Puisi-puisinya tak mampu kupahami
bukan karena terlalu pribadi
atau telur-telur lariknya tak menetas makna
Boleh dikata,
setidaknya ini menurutku sendiri,
puisinya jelek!
tidak puitis!
uelek!
Itu adalah puisi-puisi yang
layak dibuang dan lebih baik
tidak dituliskan, dipikirkan,
lewat sekelebat saja sudah untung betul!
Membacanya berkali-kali,
membuatku bergelak tawa
dalam bilik hatiku
yang gelap dan bikin merinding.
Tapi tak mungkin ini
kusampaikan padanya.
Bukan.
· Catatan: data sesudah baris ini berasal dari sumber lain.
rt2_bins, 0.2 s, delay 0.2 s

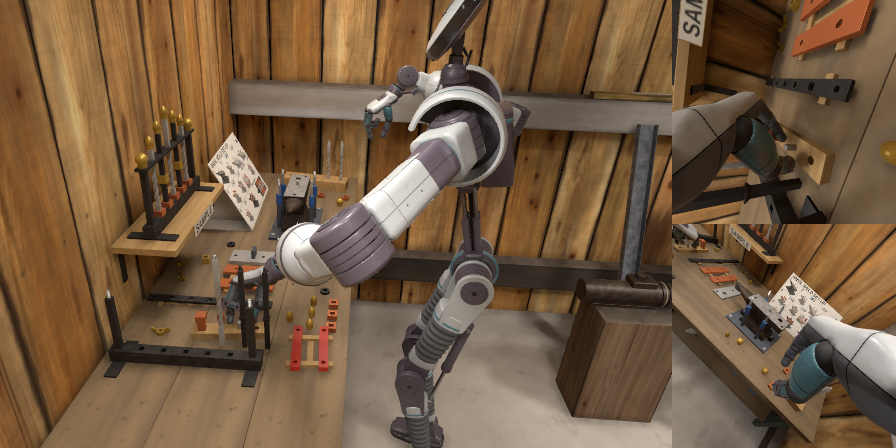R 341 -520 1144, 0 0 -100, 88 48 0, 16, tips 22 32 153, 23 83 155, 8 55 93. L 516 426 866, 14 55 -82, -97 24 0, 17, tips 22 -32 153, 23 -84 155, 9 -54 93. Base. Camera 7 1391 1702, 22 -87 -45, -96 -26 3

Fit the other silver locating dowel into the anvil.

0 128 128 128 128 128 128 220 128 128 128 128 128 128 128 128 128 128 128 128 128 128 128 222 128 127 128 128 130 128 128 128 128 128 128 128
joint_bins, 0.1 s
Setidaknya ini perlu kusampaikan,
tapi harus kuamplas
dulu perkataanku.
Yang kasar-kasar kutelan sendiri,
supaya yang halus sampai kepadanya.
“Lanjutkan saja, dan…”
Dan kuberikan bacaan puisi-puisi
yang bernas,
dengan harap,
itu semua bisa memantik kembang apinya.
Menarik hal-hal puitis di sekitarnya,
ia cerap dan menjadi karya tulis
yang mendekap pembacanya.
Kupantau tiap puisi barunya terbit,
dan tak kunjung bisa merasakan
hangat sinarnya
melesap ke dalam cahaya puisi-puisinya.
Barangkali betul apa yang kusangsikan di awal,
puisi-puisinya dihadirkan terlalu pribadi
dan larik-lariknya ibarat telur
yang gagal menetas, membusuk dan mati.
Apa yang salah?
Tak pernah kutanyakan padanya,
hanya kepadaku.
Barangkali, aku memang jumawa.
Hingga suatu kata,
di suatu malam yang redup,
aku membaca salah satu tulisannya.
Bukan puisi atau prosa.
Melainkan catatan ulasan,
pengalamannya menumpang
dalam perjalanan bus AKAP.
Aku terpukau dengan
penghayatannya yang tertulis,
bagaimana detil-detil dimensi bus
yang ia tumpangi:
interior, eksterior, AC, jumlah kursi,
seri bus, harga tiket, rute, air suspension,
double decker, supir dan hal-hal baru yang
dapat kupahami, mendekapku
bersama dunianya.
Membacanya,
membuatku lebih tajam.
Tulisan yang baik akan menajamkan pembacanya.
Ulasannya begitu puitis.
Jauh lebih puitis dari puisi-puisinya.
Kepuitisannya sampai padaku,
tanpa harus diupayakan dalam bentuk puisi.
Segera malam itu kusampaikan padanya:
“Kau ini bus mania yang berpakaian pujangga.”